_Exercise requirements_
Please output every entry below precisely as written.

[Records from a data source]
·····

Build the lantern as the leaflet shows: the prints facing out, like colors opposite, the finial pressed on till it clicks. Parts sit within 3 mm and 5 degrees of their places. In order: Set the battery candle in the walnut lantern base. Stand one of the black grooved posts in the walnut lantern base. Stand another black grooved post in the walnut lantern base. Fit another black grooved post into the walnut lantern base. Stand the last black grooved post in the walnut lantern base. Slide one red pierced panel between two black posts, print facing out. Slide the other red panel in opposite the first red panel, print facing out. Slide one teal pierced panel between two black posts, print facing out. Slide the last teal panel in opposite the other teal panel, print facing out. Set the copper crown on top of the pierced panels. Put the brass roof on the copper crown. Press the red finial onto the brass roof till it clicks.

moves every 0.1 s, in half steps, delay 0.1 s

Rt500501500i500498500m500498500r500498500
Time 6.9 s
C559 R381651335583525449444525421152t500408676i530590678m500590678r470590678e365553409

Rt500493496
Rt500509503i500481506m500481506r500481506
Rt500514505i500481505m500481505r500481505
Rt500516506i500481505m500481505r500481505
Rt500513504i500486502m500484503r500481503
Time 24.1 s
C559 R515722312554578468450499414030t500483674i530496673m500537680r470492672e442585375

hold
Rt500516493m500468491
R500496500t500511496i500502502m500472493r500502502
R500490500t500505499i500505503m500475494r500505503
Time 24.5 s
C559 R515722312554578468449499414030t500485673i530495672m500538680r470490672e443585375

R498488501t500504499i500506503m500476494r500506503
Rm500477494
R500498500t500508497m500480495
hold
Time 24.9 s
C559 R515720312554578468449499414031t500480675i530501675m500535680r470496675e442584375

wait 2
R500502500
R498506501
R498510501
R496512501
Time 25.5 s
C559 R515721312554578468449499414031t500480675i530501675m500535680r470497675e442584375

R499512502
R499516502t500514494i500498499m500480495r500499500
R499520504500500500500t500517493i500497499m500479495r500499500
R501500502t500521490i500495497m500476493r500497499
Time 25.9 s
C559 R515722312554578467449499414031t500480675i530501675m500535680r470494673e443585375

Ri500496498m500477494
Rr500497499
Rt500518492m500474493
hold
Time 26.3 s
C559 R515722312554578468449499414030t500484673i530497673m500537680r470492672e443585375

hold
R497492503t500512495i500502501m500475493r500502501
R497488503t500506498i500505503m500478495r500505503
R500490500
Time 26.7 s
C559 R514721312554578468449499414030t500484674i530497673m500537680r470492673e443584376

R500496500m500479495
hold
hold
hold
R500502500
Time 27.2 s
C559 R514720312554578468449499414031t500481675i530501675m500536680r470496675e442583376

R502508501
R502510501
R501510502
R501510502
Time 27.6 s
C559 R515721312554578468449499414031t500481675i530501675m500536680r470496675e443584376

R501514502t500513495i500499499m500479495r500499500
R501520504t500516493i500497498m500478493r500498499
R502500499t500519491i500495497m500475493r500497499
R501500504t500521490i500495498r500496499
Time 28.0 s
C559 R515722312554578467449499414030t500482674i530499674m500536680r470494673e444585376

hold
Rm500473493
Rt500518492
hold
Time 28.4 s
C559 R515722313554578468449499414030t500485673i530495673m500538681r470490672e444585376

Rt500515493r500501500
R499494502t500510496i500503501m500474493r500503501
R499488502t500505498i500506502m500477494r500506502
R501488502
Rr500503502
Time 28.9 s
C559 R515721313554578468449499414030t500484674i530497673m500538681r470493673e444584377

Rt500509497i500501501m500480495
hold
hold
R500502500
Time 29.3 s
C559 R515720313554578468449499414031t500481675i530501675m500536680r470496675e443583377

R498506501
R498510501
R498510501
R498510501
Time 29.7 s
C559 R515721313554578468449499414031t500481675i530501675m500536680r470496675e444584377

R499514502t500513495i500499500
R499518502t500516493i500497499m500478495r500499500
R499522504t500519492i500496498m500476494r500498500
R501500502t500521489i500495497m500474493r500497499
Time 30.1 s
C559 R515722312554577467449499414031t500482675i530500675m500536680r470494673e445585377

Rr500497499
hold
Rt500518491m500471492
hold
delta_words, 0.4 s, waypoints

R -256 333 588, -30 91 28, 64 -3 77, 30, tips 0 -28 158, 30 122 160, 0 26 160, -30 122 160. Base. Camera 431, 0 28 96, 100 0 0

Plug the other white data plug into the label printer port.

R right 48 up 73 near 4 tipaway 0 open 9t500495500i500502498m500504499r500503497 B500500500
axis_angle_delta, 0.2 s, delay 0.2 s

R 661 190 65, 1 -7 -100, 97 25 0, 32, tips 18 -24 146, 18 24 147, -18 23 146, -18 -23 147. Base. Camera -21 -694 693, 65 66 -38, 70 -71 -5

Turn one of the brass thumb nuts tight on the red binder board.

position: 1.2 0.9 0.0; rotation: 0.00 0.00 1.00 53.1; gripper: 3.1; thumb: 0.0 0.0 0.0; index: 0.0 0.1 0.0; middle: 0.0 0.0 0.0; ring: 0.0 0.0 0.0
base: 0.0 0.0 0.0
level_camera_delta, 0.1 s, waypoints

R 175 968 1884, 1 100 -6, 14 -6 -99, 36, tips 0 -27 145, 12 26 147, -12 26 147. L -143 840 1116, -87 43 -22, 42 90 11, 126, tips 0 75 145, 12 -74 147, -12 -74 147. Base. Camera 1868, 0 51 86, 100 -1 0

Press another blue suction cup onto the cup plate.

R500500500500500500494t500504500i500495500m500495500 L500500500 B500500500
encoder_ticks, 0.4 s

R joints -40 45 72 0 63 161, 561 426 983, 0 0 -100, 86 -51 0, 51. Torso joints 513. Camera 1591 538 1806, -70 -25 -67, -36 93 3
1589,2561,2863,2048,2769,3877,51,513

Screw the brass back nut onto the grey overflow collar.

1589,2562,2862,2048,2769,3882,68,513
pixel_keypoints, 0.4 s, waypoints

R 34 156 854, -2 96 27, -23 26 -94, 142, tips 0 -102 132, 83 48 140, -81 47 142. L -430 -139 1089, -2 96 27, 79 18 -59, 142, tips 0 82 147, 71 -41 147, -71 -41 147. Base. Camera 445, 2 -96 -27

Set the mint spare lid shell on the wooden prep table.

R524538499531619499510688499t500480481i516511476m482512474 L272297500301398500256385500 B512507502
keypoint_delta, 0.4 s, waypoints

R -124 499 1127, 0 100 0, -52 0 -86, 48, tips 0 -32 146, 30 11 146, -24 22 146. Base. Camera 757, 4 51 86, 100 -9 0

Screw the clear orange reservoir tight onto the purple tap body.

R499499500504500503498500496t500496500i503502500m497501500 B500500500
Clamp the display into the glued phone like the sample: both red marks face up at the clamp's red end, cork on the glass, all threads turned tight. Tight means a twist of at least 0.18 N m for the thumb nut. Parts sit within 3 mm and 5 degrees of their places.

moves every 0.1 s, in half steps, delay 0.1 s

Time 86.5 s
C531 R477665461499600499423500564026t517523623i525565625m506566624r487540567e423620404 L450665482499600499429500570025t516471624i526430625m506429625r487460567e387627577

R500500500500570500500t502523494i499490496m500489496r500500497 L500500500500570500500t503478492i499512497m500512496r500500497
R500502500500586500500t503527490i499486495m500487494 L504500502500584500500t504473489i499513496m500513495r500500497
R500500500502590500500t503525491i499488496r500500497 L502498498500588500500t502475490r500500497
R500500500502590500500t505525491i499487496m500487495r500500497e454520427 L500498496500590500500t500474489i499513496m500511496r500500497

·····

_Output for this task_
Build the lantern as the leaflet shows: the prints facing out, like colors opposite, the finial pressed on till it clicks. Parts sit within 3 mm and 5 degrees of their places. In order: Set the battery candle in the walnut lantern base. Stand one of the black grooved posts in the walnut lantern base. Stand another black grooved post in the walnut lantern base. Fit another black grooved post into the walnut lantern base. Stand the last black grooved post in the walnut lantern base. Slide one red pierced panel between two black posts, print facing out. Slide the other red panel in opposite the first red panel, print facing out. Slide one teal pierced panel between two black posts, print facing out. Slide the last teal panel in opposite the other teal panel, print facing out. Set the copper crown on top of the pierced panels. Put the brass roof on the copper crown. Press the red finial onto the brass roof till it clicks.

moves every 0.1 s, in half steps, delay 0.1 s

Rt500501500i500498500m500498500r500498500
Time 6.9 s
C559 R381651335583525449444525421152t500408676i530590678m500590678r470590678e365553409

Rt500493496
Rt500509503i500481506m500481506r500481506
Rt500514505i500481505m500481505r500481505
Rt500516506i500481505m500481505r500481505
Rt500513504i500486502m500484503r500481503
Time 24.1 s
C559 R515722312554578468450499414030t500483674i530496673m500537680r470492672e442585375

hold
Rt500516493m500468491
R500496500t500511496i500502502m500472493r500502502
R500490500t500505499i500505503m500475494r500505503
Time 24.5 s
C559 R515722312554578468449499414030t500485673i530495672m500538680r470490672e443585375

R498488501t500504499i500506503m500476494r500506503
Rm500477494
R500498500t500508497m500480495
hold
Time 24.9 s
C559 R515720312554578468449499414031t500480675i530501675m500535680r470496675e442584375

wait 2
R500502500
R498506501
R498510501
R496512501
Time 25.5 s
C559 R515721312554578468449499414031t500480675i530501675m500535680r470497675e442584375

R499512502
R499516502t500514494i500498499m500480495r500499500
R499520504500500500500t500517493i500497499m500479495r500499500
R501500502t500521490i500495497m500476493r500497499
Time 25.9 s
C559 R515722312554578467449499414031t500480675i530501675m500535680r470494673e443585375

Ri500496498m500477494
Rr500497499
Rt500518492m500474493
hold
Time 26.3 s
C559 R515722312554578468449499414030t500484673i530497673m500537680r470492672e443585375

hold
R497492503t500512495i500502501m500475493r500502501
R497488503t500506498i500505503m500478495r500505503
R500490500
Time 26.7 s
C559 R514721312554578468449499414030t500484674i530497673m500537680r470492673e443584376

R500496500m500479495
hold
hold
hold
R500502500
Time 27.2 s
C559 R514720312554578468449499414031t500481675i530501675m500536680r470496675e442583376

R502508501
R502510501
R501510502
R501510502
Time 27.6 s
C559 R515721312554578468449499414031t500481675i530501675m500536680r470496675e443584376

R501514502t500513495i500499499m500479495r500499500
R501520504t500516493i500497498m500478493r500498499
R502500499t500519491i500495497m500475493r500497499
R501500504t500521490i500495498r500496499
Time 28.0 s
C559 R515722312554578467449499414030t500482674i530499674m500536680r470494673e444585376

hold
Rm500473493
Rt500518492
hold
Time 28.4 s
C559 R515722313554578468449499414030t500485673i530495673m500538681r470490672e444585376

Rt500515493r500501500
R499494502t500510496i500503501m500474493r500503501
R499488502t500505498i500506502m500477494r500506502
R501488502
Rr500503502
Time 28.9 s
C559 R515721313554578468449499414030t500484674i530497673m500538681r470493673e444584377

Rt500509497i500501501m500480495
hold
hold
R500502500
Time 29.3 s
C559 R515720313554578468449499414031t500481675i530501675m500536680r470496675e443583377

R498506501
R498510501
R498510501
R498510501
Time 29.7 s
C559 R515721313554578468449499414031t500481675i530501675m500536680r470496675e444584377

R499514502t500513495i500499500
R499518502t500516493i500497499m500478495r500499500
R499522504t500519492i500496498m500476494r500498500
R501500502t500521489i500495497m500474493r500497499
Time 30.1 s
C559 R515722312554577467449499414031t500482675i530500675m500536680r470494673e445585377

Rr500497499
hold
Rt500518491m500471492
hold
delta_words, 0.4 s, waypoints

R -256 333 588, -30 91 28, 64 -3 77, 30, tips 0 -28 158, 30 122 160, 0 26 160, -30 122 160. Base. Camera 431, 0 28 96, 100 0 0

Plug the other white data plug into the label printer port.

R right 48 up 73 near 4 tipaway 0 open 9t500495500i500502498m500504499r500503497 B500500500
axis_angle_delta, 0.2 s, delay 0.2 s

R 661 190 65, 1 -7 -100, 97 25 0, 32, tips 18 -24 146, 18 24 147, -18 23 146, -18 -23 147. Base. Camera -21 -694 693, 65 66 -38, 70 -71 -5

Turn one of the brass thumb nuts tight on the red binder board.

position: 1.2 0.9 0.0; rotation: 0.00 0.00 1.00 53.1; gripper: 3.1; thumb: 0.0 0.0 0.0; index: 0.0 0.1 0.0; middle: 0.0 0.0 0.0; ring: 0.0 0.0 0.0
base: 0.0 0.0 0.0
level_camera_delta, 0.1 s, waypoints

R 175 968 1884, 1 100 -6, 14 -6 -99, 36, tips 0 -27 145, 12 26 147, -12 26 147. L -143 840 1116, -87 43 -22, 42 90 11, 126, tips 0 75 145, 12 -74 147, -12 -74 147. Base. Camera 1868, 0 51 86, 100 -1 0

Press another blue suction cup onto the cup plate.

R500500500500500500494t500504500i500495500m500495500 L500500500 B500500500
encoder_ticks, 0.4 s

R joints -40 45 72 0 63 161, 561 426 983, 0 0 -100, 86 -51 0, 51. Torso joints 513. Camera 1591 538 1806, -70 -25 -67, -36 93 3
1589,2561,2863,2048,2769,3877,51,513

Screw the brass back nut onto the grey overflow collar.

1589,2562,2862,2048,2769,3882,68,513
pixel_keypoints, 0.4 s, waypoints

R 34 156 854, -2 96 27, -23 26 -94, 142, tips 0 -102 132, 83 48 140, -81 47 142. L -430 -139 1089, -2 96 27, 79 18 -59, 142, tips 0 82 147, 71 -41 147, -71 -41 147. Base. Camera 445, 2 -96 -27

Set the mint spare lid shell on the wooden prep table.

R524538499531619499510688499t500480481i516511476m482512474 L272297500301398500256385500 B512507502
keypoint_delta, 0.4 s, waypoints

R -124 499 1127, 0 100 0, -52 0 -86, 48, tips 0 -32 146, 30 11 146, -24 22 146. Base. Camera 757, 4 51 86, 100 -9 0

Screw the clear orange reservoir tight onto the purple tap body.

R499499500504500503498500496t500496500i503502500m497501500 B500500500
Clamp the display into the glued phone like the sample: both red marks face up at the clamp's red end, cork on the glass, all threads turned tight. Tight means a twist of at least 0.18 N m for the thumb nut. Parts sit within 3 mm and 5 degrees of their places.

moves every 0.1 s, in half steps, delay 0.1 s

Time 86.5 s
C531 R477665461499600499423500564026t517523623i525565625m506566624r487540567e423620404 L450665482499600499429500570025t516471624i526430625m506429625r487460567e387627577

R500500500500570500500t502523494i499490496m500489496r500500497 L500500500500570500500t503478492i499512497m500512496r500500497
R500502500500586500500t503527490i499486495m500487494 L504500502500584500500t504473489i499513496m500513495r500500497
R500500500502590500500t503525491i499488496r500500497 L502498498500588500500t502475490r500500497
R500500500502590500500t505525491i499487496m500487495r500500497e454520427 L500498496500590500500t500474489i499513496m500511496r500500497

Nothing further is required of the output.